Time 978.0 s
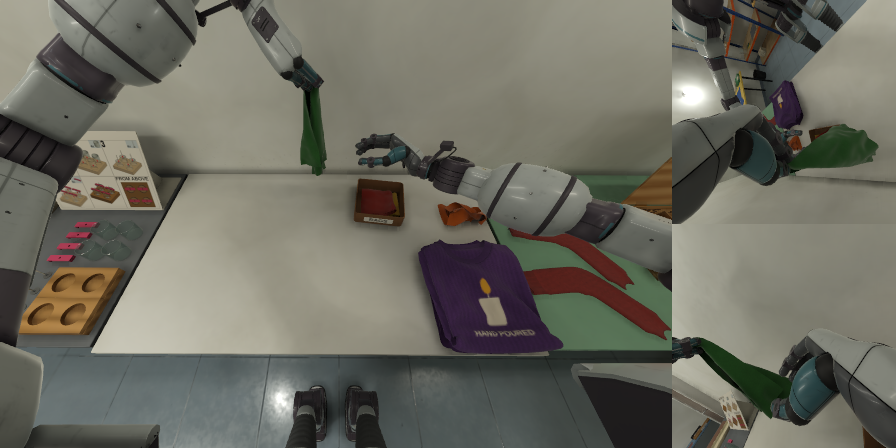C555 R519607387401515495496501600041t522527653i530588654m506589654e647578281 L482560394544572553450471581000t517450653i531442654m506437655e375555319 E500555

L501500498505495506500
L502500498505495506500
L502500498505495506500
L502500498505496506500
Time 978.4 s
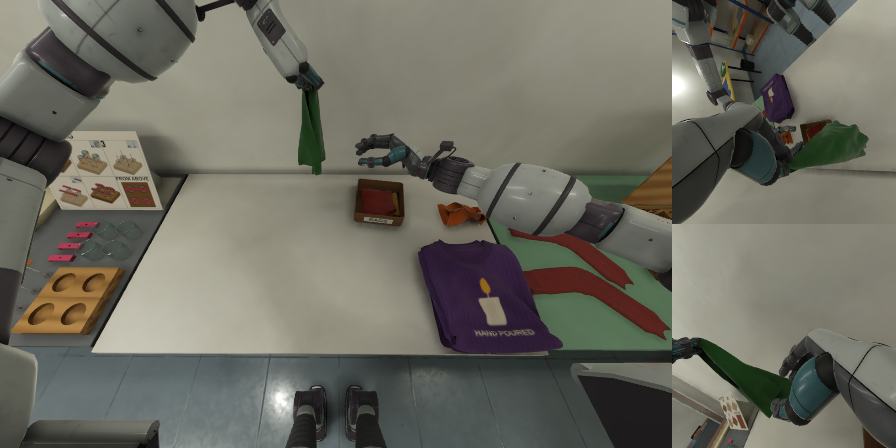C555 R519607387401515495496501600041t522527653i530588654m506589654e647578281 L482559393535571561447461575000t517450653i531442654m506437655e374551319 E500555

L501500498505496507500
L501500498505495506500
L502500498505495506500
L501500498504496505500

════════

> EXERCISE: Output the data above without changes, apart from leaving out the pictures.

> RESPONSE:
Time 978.0 s
C555 R519607387401515495496501600041t522527653i530588654m506589654e647578281 L482560394544572553450471581000t517450653i531442654m506437655e375555319 E500555

L501500498505495506500
L502500498505495506500
L502500498505495506500
L502500498505496506500
Time 978.4 s
C555 R519607387401515495496501600041t522527653i530588654m506589654e647578281 L482559393535571561447461575000t517450653i531442654m506437655e374551319 E500555

L501500498505496507500
L501500498505495506500
L502500498505495506500
L501500498504496505500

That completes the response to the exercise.